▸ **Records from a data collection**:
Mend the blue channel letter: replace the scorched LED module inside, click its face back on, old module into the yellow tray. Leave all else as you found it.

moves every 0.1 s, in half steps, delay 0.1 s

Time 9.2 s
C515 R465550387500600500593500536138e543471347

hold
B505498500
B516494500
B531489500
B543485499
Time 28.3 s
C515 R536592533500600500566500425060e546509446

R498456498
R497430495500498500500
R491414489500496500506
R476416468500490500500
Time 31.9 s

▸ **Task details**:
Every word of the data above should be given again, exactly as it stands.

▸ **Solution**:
Mend the blue channel letter: replace the scorched LED module inside, click its face back on, old module into the yellow tray. Leave all else as you found it.

moves every 0.1 s, in half steps, delay 0.1 s

Time 9.2 s
C515 R465550387500600500593500536138e543471347

hold
B505498500
B516494500
B531489500
B543485499
Time 28.3 s
C515 R536592533500600500566500425060e546509446

R498456498
R497430495500498500500
R491414489500496500506
R476416468500490500500
Time 31.9 s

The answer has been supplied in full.